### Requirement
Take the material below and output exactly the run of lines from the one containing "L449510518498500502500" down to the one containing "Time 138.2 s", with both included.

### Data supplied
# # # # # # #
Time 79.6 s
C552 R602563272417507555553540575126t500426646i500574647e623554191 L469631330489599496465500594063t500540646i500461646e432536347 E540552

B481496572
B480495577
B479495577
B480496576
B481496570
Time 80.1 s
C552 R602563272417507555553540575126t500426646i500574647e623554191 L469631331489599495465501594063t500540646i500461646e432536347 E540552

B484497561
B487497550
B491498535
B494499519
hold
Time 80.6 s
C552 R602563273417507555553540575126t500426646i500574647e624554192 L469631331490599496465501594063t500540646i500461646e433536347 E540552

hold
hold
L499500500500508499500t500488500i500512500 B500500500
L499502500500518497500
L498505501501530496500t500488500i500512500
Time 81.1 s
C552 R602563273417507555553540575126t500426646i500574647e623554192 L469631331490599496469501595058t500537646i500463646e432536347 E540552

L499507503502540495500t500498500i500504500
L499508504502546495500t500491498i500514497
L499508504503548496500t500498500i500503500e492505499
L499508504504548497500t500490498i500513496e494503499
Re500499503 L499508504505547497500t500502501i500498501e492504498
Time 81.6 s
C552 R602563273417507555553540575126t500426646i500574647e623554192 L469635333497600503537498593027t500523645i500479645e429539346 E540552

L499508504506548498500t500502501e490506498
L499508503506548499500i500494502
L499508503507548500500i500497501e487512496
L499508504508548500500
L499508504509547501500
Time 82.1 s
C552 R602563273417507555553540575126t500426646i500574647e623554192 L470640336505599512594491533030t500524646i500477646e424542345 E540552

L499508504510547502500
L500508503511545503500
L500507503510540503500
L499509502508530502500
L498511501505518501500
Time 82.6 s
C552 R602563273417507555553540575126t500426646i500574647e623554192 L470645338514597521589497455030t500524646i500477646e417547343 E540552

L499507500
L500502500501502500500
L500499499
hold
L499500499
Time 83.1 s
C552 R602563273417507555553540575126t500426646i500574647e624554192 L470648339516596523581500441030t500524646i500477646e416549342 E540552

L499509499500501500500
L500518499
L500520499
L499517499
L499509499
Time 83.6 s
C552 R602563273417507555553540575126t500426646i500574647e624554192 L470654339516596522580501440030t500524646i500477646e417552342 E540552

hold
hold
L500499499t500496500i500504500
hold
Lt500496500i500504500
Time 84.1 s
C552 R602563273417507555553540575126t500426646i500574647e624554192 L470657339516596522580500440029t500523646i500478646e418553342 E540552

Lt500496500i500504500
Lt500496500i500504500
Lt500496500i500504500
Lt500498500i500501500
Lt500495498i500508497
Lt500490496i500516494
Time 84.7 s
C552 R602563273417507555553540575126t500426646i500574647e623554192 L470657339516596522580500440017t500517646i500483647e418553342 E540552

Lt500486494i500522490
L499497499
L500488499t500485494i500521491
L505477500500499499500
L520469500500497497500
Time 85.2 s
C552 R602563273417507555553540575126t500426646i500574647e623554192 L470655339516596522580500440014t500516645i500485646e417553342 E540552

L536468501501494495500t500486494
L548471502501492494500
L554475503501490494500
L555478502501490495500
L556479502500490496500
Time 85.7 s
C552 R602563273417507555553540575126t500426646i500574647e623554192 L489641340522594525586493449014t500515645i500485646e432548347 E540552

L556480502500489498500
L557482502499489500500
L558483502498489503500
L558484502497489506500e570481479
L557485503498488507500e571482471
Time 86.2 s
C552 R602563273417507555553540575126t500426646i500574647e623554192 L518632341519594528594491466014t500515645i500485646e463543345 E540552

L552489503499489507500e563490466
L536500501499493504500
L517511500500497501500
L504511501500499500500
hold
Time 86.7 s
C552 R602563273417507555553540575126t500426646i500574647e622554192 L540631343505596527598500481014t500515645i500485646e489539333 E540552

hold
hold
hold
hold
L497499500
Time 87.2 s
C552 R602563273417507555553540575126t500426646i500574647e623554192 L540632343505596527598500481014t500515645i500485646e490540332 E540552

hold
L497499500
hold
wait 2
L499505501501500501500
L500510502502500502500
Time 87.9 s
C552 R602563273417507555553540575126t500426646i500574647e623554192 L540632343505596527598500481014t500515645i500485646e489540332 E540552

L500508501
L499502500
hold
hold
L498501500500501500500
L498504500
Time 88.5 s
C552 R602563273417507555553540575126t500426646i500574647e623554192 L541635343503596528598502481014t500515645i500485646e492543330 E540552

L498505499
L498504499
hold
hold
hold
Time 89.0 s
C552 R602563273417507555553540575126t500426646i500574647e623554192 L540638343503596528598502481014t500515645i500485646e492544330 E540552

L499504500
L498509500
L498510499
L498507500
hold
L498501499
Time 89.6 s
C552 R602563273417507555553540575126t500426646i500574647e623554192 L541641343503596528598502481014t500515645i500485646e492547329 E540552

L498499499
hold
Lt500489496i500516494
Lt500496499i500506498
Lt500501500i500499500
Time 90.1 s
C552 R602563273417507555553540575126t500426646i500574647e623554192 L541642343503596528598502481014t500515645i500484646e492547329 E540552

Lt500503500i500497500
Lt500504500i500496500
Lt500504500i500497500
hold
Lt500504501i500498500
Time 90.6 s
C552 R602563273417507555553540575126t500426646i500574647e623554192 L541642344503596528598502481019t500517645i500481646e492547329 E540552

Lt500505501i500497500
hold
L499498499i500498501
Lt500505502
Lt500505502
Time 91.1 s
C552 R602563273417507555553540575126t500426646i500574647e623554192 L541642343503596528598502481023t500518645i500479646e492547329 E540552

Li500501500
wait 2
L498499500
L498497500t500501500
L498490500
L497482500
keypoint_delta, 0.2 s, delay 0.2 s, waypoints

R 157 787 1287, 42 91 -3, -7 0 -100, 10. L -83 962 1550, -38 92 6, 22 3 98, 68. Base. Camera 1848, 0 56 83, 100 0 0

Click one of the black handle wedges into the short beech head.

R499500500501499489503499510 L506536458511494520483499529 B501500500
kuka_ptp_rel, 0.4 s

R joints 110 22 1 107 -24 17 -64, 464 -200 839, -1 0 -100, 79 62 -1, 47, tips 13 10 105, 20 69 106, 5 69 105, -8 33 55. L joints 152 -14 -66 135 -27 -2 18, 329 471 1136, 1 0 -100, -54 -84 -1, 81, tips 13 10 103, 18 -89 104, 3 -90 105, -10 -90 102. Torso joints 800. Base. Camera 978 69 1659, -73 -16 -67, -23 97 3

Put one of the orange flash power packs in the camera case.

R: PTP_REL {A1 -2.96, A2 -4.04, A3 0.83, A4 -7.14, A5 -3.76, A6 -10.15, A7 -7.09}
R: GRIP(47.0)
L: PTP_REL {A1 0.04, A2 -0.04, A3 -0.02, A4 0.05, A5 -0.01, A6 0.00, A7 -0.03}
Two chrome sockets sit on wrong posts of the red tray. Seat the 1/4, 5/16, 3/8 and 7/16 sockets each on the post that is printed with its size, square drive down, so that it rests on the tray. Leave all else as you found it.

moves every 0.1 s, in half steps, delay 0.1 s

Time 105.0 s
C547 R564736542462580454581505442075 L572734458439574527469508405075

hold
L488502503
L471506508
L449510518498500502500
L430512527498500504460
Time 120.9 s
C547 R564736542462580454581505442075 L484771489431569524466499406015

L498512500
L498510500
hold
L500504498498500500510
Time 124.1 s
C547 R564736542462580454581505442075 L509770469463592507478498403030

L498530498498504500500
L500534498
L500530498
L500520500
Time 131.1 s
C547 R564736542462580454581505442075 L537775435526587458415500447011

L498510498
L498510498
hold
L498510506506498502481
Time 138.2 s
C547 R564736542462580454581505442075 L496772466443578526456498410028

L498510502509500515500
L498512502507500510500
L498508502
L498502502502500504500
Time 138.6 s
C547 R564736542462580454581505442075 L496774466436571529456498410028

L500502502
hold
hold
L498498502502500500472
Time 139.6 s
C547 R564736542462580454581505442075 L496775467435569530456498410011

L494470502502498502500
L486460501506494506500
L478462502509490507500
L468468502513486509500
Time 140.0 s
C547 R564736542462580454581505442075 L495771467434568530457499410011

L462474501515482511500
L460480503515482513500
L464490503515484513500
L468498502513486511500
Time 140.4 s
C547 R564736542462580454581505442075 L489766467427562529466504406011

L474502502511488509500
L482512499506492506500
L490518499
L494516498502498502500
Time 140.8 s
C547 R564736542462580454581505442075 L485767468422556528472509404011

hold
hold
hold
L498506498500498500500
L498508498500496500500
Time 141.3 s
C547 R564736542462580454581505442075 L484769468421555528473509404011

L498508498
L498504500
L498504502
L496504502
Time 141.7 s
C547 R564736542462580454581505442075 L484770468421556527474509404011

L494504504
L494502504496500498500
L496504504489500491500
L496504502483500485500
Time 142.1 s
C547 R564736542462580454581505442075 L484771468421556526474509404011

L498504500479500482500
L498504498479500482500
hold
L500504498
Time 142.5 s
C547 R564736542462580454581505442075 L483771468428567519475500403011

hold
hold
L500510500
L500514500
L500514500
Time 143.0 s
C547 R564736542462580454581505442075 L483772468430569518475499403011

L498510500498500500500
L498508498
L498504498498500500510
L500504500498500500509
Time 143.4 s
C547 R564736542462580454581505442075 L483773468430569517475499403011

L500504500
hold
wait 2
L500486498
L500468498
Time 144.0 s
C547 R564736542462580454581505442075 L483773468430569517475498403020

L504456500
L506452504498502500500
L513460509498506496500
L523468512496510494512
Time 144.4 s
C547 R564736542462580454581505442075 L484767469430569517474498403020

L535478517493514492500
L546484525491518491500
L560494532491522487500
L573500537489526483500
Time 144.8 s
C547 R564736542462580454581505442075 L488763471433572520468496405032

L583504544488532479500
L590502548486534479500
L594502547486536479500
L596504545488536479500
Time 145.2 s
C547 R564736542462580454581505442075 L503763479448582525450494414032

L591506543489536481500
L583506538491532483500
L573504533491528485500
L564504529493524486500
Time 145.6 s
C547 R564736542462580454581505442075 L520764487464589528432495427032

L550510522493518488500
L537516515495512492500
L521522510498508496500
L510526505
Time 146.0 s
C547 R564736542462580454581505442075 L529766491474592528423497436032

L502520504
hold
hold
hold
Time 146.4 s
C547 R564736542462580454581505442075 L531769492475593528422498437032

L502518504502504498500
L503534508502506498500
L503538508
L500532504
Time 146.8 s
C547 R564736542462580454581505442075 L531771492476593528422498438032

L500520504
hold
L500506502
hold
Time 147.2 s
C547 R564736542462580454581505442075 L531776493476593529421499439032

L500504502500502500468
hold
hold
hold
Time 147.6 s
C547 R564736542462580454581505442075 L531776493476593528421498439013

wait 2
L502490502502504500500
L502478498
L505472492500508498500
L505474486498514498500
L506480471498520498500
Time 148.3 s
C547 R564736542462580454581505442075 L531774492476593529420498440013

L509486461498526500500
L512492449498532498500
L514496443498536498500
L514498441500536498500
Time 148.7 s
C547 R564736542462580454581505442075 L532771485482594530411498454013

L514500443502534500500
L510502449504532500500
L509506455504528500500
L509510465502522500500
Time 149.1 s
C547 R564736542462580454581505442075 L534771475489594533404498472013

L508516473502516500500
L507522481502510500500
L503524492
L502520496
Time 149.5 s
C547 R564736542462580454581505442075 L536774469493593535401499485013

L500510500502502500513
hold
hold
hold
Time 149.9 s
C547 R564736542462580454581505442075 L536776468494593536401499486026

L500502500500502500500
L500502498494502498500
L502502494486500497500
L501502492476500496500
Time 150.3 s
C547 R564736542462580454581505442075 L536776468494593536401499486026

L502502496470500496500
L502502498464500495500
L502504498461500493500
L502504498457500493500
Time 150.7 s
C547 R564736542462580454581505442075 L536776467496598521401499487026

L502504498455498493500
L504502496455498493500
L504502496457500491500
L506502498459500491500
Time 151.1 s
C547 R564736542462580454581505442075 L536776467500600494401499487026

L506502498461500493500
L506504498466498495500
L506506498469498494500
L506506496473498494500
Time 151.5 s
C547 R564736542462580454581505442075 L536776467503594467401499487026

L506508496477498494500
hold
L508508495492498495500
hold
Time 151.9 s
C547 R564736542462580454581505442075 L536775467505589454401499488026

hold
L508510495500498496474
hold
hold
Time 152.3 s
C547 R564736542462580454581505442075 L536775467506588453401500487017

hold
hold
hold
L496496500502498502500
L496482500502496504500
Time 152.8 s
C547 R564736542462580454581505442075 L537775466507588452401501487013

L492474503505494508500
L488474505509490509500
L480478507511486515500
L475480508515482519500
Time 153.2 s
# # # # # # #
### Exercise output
L449510518498500502500
L430512527498500504460
Time 120.9 s
C547 R564736542462580454581505442075 L484771489431569524466499406015

L498512500
L498510500
hold
L500504498498500500510
Time 124.1 s
C547 R564736542462580454581505442075 L509770469463592507478498403030

L498530498498504500500
L500534498
L500530498
L500520500
Time 131.1 s
C547 R564736542462580454581505442075 L537775435526587458415500447011

L498510498
L498510498
hold
L498510506506498502481
Time 138.2 s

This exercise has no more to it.